Cautionary Note Regarding Forward-Looking Statements

Any statements contained in this press release that do not describe historical facts may constitute forward-looking statements as that term is defined in the Private Securities Litigation Reform Act of 1995. These statements may be identified by words such as “believe”, “expect”, “may”, “plan”, “potential”, “will”, and similar expressions, and are based on Clearside’s current beliefs and expectations. These forward-looking statements include statements regarding the clinical development of CLS-AX, including the planned Phase 3 trial design, CLS-AX’s potential impact on the wet AMD market, as well as the potential benefits of CLS-AX, Clearside’s suprachoroidal delivery technology and Clearside’s SCS Microinjector^®. These statements involve risks and uncertainties that could cause actual results to differ materially from those reflected in such statements. Risks and uncertainties that may cause actual results to differ materially include uncertainties inherent in the conduct of clinical trials, Clearside’s reliance on third parties over which it may not always have full control, Clearside's ability to raise additional capital, and other risks and uncertainties that are described in Clearside’s Annual Report on Form 10-K for the year ended December 31, 2023, filed with the U.S. Securities and Exchange Commission (SEC) on March 12, 2024, Clearside’s Quarterly Report on Form 10-Q for the quarter ended September 30, 2024, filed with the SEC on November 12, 2024, and Clearside’s other periodic reports filed with the SEC. Any forward-looking statements speak only as of the date of this press release and are based on information available to Clearside as of the date of this release, and Clearside assumes no obligation to, and does not intend to, update any forward-looking statements, whether as a result of new information, future events or otherwise.

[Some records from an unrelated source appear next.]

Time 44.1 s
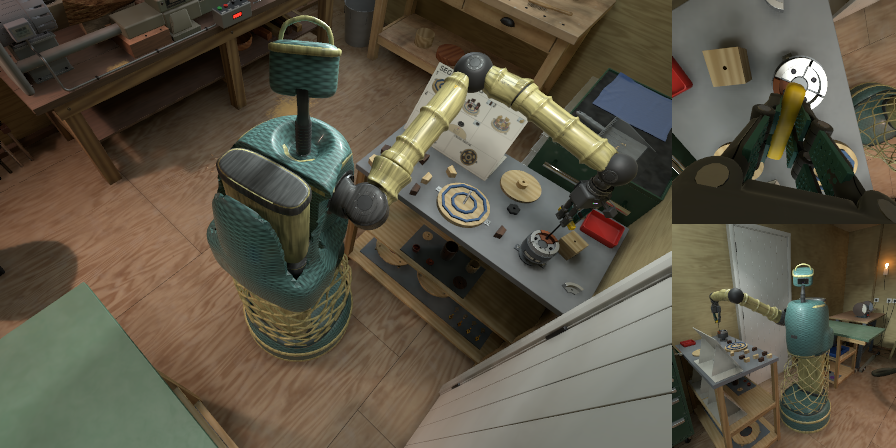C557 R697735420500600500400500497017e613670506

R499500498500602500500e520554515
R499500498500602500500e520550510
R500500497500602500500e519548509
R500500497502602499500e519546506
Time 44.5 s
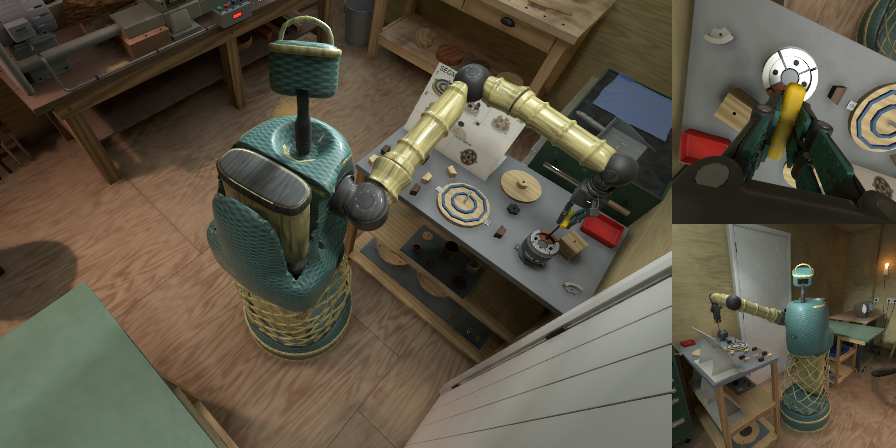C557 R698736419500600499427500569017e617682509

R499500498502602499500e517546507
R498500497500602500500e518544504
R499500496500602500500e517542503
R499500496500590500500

Investor and Media Contacts:

Jenny Kobin
Remy Bernarda
ir@clearsidebio.com

Source: Clearside Biomedical, Inc.

FAQ

What are the key features of Clearside's CLS-AX Phase 3 trials for wet AMD?

The trials will include two concurrent non-inferiority studies with 450 treatment-naïve participants each, comparing CLS-AX (1 mg) to aflibercept (2 mg), with primary endpoint measuring BCVA change at Week 52.

How does the dosing schedule for CLSD's CLS-AX differ from existing wet AMD treatments?

CLS-AX offers flexible maintenance dosing every 3 to 6 months based on patient disease assessments, potentially providing longer intervals between treatments compared to current options.

What is the market potential for Clearside's CLS-AX in wet AMD treatment?

CLS-AX targets the $12+ billion wet AMD market, offering potential advantages through its flexible dosing, extended duration, and suprachoroidal delivery method.

What are the primary endpoints for CLSD's Phase 3 CLS-AX trials?

The primary endpoint is the average change in best corrected visual acuity (BCVA) from baseline at Week 52, ensuring participants receive multiple doses of CLS-AX.

How will patient selection be optimized in Clearside's Phase 3 CLS-AX trials?

The trials will use tight screening criteria, eliminate participants with highly variable visual acuity, and focus on treatment-naïve patients to reduce variability and enable faster recruitment.